Юстес Хайнетт разделся и лег в постель. Нежно улыбаясь, он загасил свет. Наступило долгое молчание, нарушаемое только отдаленным ворчанием машин. Приблизительно в половине первого ночи с нижней койки раздался голос:
– Сэм!
– Чего еще?
– Она вся овеяна какой-то нежной женской силой, Сэм. Она рассказывала мне, что однажды заколола шляпной булавкой пантеру.
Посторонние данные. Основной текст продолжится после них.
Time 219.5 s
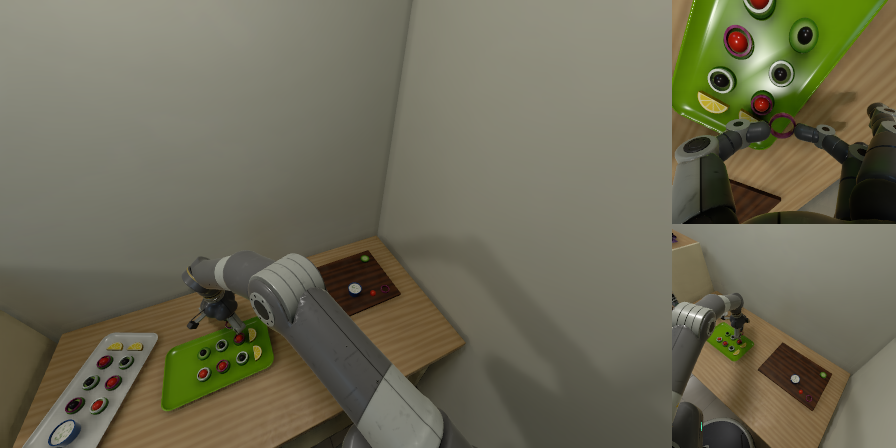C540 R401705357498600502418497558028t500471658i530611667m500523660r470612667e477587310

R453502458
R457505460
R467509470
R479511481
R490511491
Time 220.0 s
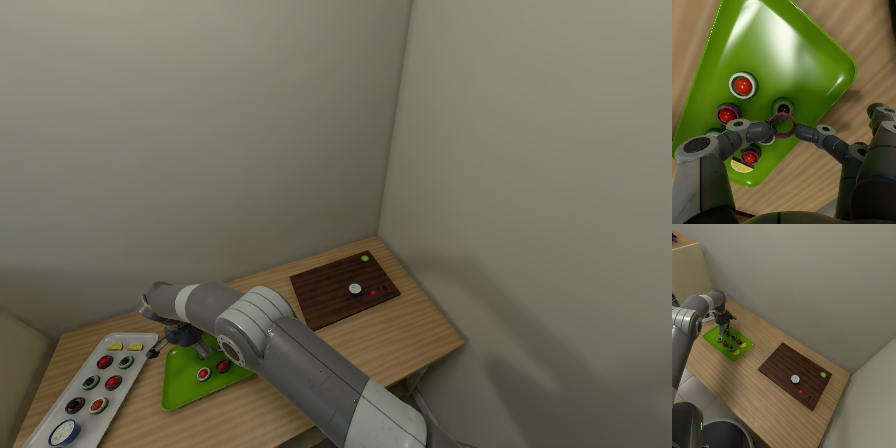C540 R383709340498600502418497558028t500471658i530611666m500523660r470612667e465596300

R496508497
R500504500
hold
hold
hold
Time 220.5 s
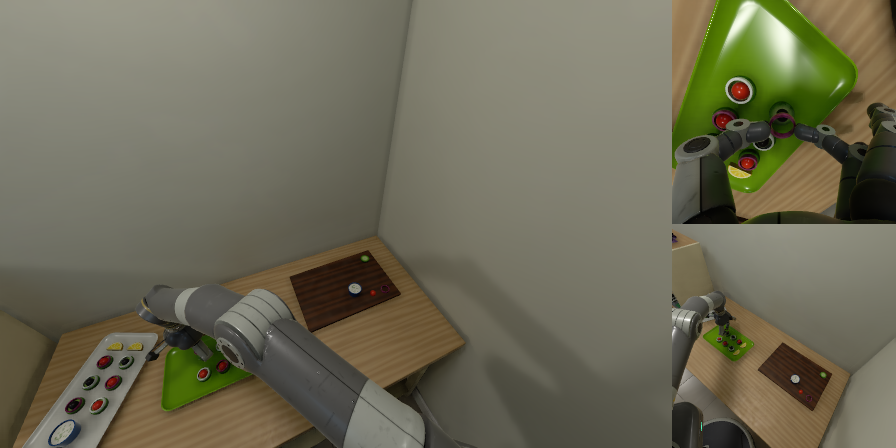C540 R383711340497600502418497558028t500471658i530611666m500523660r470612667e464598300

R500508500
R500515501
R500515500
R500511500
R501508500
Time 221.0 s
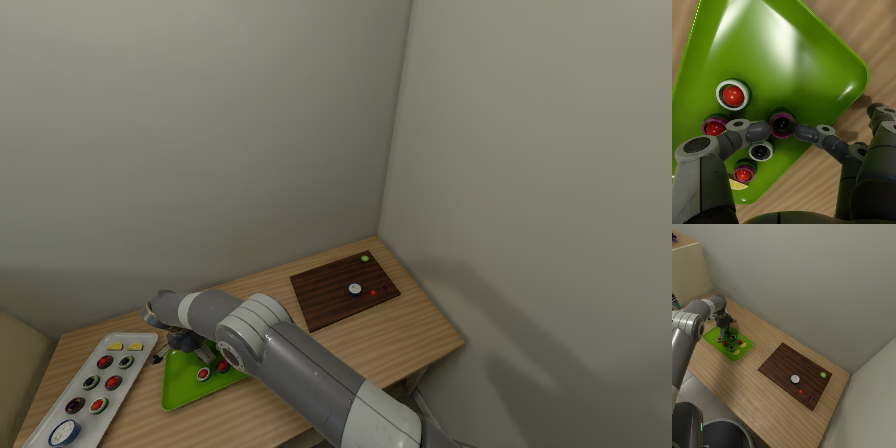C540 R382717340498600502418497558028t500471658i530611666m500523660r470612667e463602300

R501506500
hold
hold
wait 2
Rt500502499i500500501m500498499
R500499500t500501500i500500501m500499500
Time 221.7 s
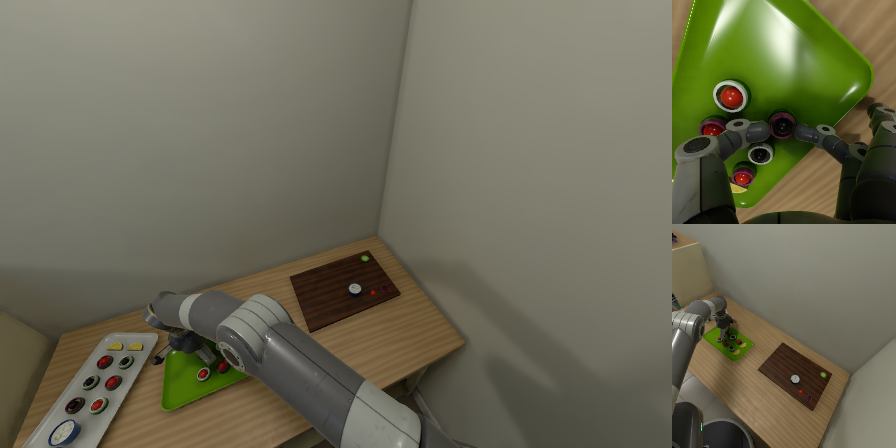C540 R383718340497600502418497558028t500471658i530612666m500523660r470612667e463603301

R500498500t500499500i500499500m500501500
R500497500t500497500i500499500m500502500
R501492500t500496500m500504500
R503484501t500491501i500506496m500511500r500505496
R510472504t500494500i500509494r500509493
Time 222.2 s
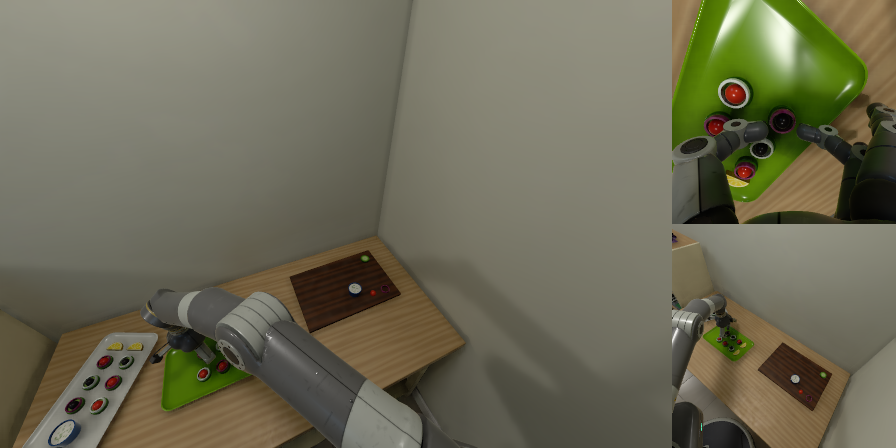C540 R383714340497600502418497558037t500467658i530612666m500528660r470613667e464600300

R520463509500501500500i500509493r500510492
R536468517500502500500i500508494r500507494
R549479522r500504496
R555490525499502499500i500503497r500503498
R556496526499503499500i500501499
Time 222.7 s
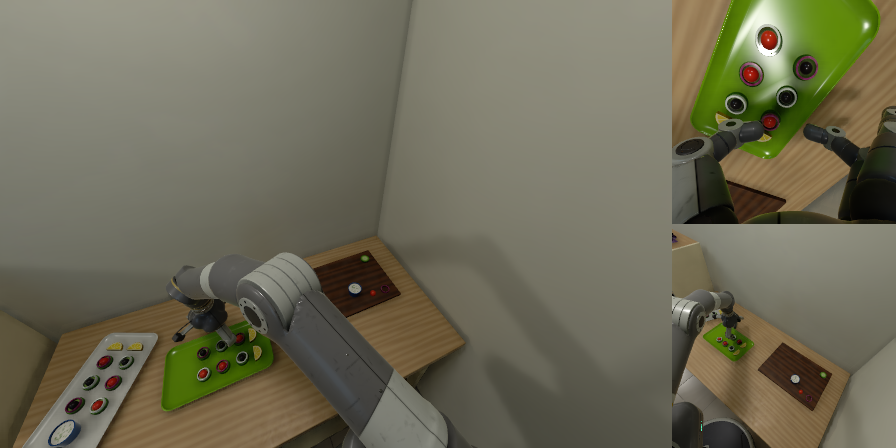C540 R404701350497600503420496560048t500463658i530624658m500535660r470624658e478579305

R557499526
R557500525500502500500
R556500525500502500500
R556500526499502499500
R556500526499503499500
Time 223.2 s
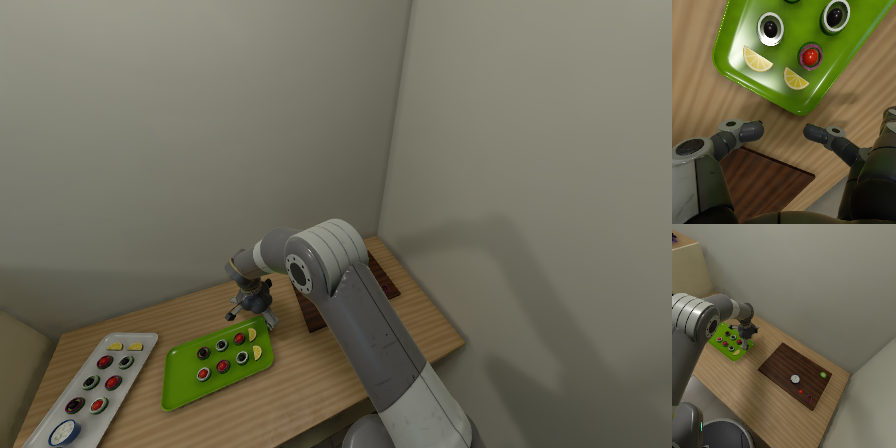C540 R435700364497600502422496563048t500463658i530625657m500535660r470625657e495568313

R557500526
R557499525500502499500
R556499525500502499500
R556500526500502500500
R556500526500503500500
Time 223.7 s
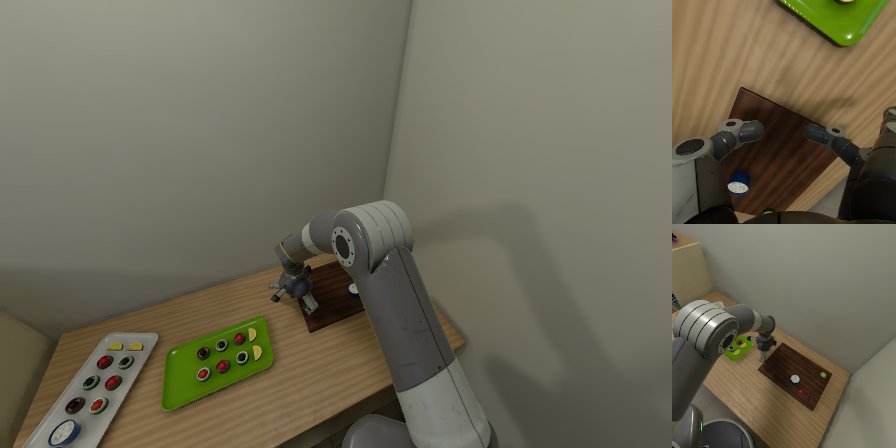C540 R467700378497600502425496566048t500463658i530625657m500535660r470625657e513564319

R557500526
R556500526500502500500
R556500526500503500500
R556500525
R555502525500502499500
Сам проворчал что-то и повернулся на другой бок.
Опять наступило молчание.
– Мне кажется, пантеру, – повторил спустя четверть часа Юстес Хайнетт. – Пантеру или пуму.
Глава VIII
Сэр Мэлэби вносит предложение
Неделю спустя после того, как пароход «Атлантик» прибыл в Саутгемптон, Сэма Марлоу можно было часто видеть, – и его действительно видели местные жители, – на скамье на эспланаде приморского городка Бингли в графстве Суссекс. Все купальные местечки южного побережья Англии представляют собою не что иное, как кляксы на ландшафте, и, хотя я знаю, что говоря так, я рискую оскорбить патриотическое чувство некоторых людей, я все же должен сказать, что Бингли особенно противное местечко. Асфальт на эспланаде Бингли способен произвести на вас еще более гнетущее впечатление, чем асфальты всех других эспланад. Швейцары и официанты в Палас-Отеле, где остановился Сэм, побили рекорд по части нерасторопности и неосведомленности и составляют предмет зависти и отчаяния всех других швейцаров во всех других Палас-Отелях южного побережья Англии. По мрачности пейзажа Бингли – нечто совершенно исключительное. Самые волны, разбивающиеся о прибрежные камни, кажется, с отвращением вползают на берег, словно возмущенные тем, что судьба забросила их в такое отвратительное место.